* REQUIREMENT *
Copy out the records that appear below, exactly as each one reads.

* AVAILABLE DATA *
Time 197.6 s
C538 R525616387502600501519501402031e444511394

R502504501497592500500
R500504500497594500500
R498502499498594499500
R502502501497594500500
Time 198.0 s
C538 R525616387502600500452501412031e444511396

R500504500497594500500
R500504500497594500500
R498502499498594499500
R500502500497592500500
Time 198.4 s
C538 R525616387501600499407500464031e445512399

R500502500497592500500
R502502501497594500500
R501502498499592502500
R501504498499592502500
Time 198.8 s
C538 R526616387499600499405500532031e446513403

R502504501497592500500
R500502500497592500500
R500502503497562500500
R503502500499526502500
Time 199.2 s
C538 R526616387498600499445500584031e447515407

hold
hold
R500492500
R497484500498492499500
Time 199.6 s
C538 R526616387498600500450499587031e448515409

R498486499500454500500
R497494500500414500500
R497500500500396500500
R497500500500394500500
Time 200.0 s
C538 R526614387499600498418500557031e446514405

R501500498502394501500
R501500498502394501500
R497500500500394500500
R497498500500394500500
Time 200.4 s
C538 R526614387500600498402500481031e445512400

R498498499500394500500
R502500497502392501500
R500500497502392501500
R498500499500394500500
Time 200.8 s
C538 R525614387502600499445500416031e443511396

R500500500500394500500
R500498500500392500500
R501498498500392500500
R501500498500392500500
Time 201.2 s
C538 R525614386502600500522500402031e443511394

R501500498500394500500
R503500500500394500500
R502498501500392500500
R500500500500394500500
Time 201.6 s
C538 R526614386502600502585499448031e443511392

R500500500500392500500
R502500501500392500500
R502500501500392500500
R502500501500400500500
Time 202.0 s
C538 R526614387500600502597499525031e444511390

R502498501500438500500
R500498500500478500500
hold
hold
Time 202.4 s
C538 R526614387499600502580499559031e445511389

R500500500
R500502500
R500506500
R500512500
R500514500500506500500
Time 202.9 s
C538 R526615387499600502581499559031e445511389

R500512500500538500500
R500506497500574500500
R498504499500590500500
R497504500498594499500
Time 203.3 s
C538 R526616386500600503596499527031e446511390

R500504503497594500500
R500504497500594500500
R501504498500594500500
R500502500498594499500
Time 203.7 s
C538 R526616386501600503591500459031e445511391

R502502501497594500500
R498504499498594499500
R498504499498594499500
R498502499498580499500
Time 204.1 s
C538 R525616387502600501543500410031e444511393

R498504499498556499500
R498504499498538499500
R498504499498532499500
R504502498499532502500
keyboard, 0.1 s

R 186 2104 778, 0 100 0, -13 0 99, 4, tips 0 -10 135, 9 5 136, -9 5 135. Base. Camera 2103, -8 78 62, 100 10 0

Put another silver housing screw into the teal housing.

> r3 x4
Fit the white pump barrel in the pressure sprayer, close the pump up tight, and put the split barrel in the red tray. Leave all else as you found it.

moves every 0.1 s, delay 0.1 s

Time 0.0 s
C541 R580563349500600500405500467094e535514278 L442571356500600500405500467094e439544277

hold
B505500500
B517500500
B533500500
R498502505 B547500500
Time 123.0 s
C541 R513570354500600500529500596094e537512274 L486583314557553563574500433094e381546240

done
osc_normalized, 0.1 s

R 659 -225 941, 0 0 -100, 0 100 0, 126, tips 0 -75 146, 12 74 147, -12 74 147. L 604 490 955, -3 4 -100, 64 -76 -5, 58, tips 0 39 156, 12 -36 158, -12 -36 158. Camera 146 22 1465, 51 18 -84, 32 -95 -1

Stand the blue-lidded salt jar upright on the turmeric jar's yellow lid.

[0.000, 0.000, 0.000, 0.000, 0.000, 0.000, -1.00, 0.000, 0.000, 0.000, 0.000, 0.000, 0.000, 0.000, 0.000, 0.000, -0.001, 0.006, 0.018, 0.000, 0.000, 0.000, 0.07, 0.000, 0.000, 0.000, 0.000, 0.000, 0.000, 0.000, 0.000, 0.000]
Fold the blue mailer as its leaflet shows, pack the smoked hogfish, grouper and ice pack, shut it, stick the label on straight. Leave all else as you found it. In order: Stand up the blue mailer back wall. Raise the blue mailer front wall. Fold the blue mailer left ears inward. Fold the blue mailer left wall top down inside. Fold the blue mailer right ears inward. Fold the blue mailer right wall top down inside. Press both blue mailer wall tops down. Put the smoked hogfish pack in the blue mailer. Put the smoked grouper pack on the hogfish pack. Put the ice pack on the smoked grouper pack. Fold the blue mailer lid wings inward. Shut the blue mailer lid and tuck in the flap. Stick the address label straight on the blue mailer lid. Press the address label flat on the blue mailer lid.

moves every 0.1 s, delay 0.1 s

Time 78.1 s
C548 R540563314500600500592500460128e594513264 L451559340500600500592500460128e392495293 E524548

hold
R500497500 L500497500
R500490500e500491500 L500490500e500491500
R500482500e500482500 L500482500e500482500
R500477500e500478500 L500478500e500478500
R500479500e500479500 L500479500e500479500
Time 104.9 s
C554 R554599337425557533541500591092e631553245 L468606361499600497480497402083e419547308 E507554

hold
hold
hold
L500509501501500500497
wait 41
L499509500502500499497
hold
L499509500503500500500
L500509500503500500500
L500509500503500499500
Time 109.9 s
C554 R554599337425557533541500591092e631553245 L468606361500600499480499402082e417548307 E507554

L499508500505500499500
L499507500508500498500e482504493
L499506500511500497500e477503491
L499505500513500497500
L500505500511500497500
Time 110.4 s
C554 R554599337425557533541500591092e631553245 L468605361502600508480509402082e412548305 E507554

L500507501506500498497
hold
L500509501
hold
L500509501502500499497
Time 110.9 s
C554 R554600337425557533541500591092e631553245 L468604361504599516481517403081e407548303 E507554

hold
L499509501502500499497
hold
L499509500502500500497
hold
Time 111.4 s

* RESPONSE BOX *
Time 197.6 s
C538 R525616387502600501519501402031e444511394

R502504501497592500500
R500504500497594500500
R498502499498594499500
R502502501497594500500
Time 198.0 s
C538 R525616387502600500452501412031e444511396

R500504500497594500500
R500504500497594500500
R498502499498594499500
R500502500497592500500
Time 198.4 s
C538 R525616387501600499407500464031e445512399

R500502500497592500500
R502502501497594500500
R501502498499592502500
R501504498499592502500
Time 198.8 s
C538 R526616387499600499405500532031e446513403

R502504501497592500500
R500502500497592500500
R500502503497562500500
R503502500499526502500
Time 199.2 s
C538 R526616387498600499445500584031e447515407

hold
hold
R500492500
R497484500498492499500
Time 199.6 s
C538 R526616387498600500450499587031e448515409

R498486499500454500500
R497494500500414500500
R497500500500396500500
R497500500500394500500
Time 200.0 s
C538 R526614387499600498418500557031e446514405

R501500498502394501500
R501500498502394501500
R497500500500394500500
R497498500500394500500
Time 200.4 s
C538 R526614387500600498402500481031e445512400

R498498499500394500500
R502500497502392501500
R500500497502392501500
R498500499500394500500
Time 200.8 s
C538 R525614387502600499445500416031e443511396

R500500500500394500500
R500498500500392500500
R501498498500392500500
R501500498500392500500
Time 201.2 s
C538 R525614386502600500522500402031e443511394

R501500498500394500500
R503500500500394500500
R502498501500392500500
R500500500500394500500
Time 201.6 s
C538 R526614386502600502585499448031e443511392

R500500500500392500500
R502500501500392500500
R502500501500392500500
R502500501500400500500
Time 202.0 s
C538 R526614387500600502597499525031e444511390

R502498501500438500500
R500498500500478500500
hold
hold
Time 202.4 s
C538 R526614387499600502580499559031e445511389

R500500500
R500502500
R500506500
R500512500
R500514500500506500500
Time 202.9 s
C538 R526615387499600502581499559031e445511389

R500512500500538500500
R500506497500574500500
R498504499500590500500
R497504500498594499500
Time 203.3 s
C538 R526616386500600503596499527031e446511390

R500504503497594500500
R500504497500594500500
R501504498500594500500
R500502500498594499500
Time 203.7 s
C538 R526616386501600503591500459031e445511391

R502502501497594500500
R498504499498594499500
R498504499498594499500
R498502499498580499500
Time 204.1 s
C538 R525616387502600501543500410031e444511393

R498504499498556499500
R498504499498538499500
R498504499498532499500
R504502498499532502500
keyboard, 0.1 s

R 186 2104 778, 0 100 0, -13 0 99, 4, tips 0 -10 135, 9 5 136, -9 5 135. Base. Camera 2103, -8 78 62, 100 10 0

Put another silver housing screw into the teal housing.

> r3 x4
Fit the white pump barrel in the pressure sprayer, close the pump up tight, and put the split barrel in the red tray. Leave all else as you found it.

moves every 0.1 s, delay 0.1 s

Time 0.0 s
C541 R580563349500600500405500467094e535514278 L442571356500600500405500467094e439544277

hold
B505500500
B517500500
B533500500
R498502505 B547500500
Time 123.0 s
C541 R513570354500600500529500596094e537512274 L486583314557553563574500433094e381546240

done
osc_normalized, 0.1 s

R 659 -225 941, 0 0 -100, 0 100 0, 126, tips 0 -75 146, 12 74 147, -12 74 147. L 604 490 955, -3 4 -100, 64 -76 -5, 58, tips 0 39 156, 12 -36 158, -12 -36 158. Camera 146 22 1465, 51 18 -84, 32 -95 -1

Stand the blue-lidded salt jar upright on the turmeric jar's yellow lid.

[0.000, 0.000, 0.000, 0.000, 0.000, 0.000, -1.00, 0.000, 0.000, 0.000, 0.000, 0.000, 0.000, 0.000, 0.000, 0.000, -0.001, 0.006, 0.018, 0.000, 0.000, 0.000, 0.07, 0.000, 0.000, 0.000, 0.000, 0.000, 0.000, 0.000, 0.000, 0.000]
Fold the blue mailer as its leaflet shows, pack the smoked hogfish, grouper and ice pack, shut it, stick the label on straight. Leave all else as you found it. In order: Stand up the blue mailer back wall. Raise the blue mailer front wall. Fold the blue mailer left ears inward. Fold the blue mailer left wall top down inside. Fold the blue mailer right ears inward. Fold the blue mailer right wall top down inside. Press both blue mailer wall tops down. Put the smoked hogfish pack in the blue mailer. Put the smoked grouper pack on the hogfish pack. Put the ice pack on the smoked grouper pack. Fold the blue mailer lid wings inward. Shut the blue mailer lid and tuck in the flap. Stick the address label straight on the blue mailer lid. Press the address label flat on the blue mailer lid.

moves every 0.1 s, delay 0.1 s

Time 78.1 s
C548 R540563314500600500592500460128e594513264 L451559340500600500592500460128e392495293 E524548

hold
R500497500 L500497500
R500490500e500491500 L500490500e500491500
R500482500e500482500 L500482500e500482500
R500477500e500478500 L500478500e500478500
R500479500e500479500 L500479500e500479500
Time 104.9 s
C554 R554599337425557533541500591092e631553245 L468606361499600497480497402083e419547308 E507554

hold
hold
hold
L500509501501500500497
wait 41
L499509500502500499497
hold
L499509500503500500500
L500509500503500500500
L500509500503500499500
Time 109.9 s
C554 R554599337425557533541500591092e631553245 L468606361500600499480499402082e417548307 E507554

L499508500505500499500
L499507500508500498500e482504493
L499506500511500497500e477503491
L499505500513500497500
L500505500511500497500
Time 110.4 s
C554 R554599337425557533541500591092e631553245 L468605361502600508480509402082e412548305 E507554

L500507501506500498497
hold
L500509501
hold
L500509501502500499497
Time 110.9 s
C554 R554600337425557533541500591092e631553245 L468604361504599516481517403081e407548303 E507554

hold
L499509501502500499497
hold
L499509500502500500497
hold
Time 111.4 s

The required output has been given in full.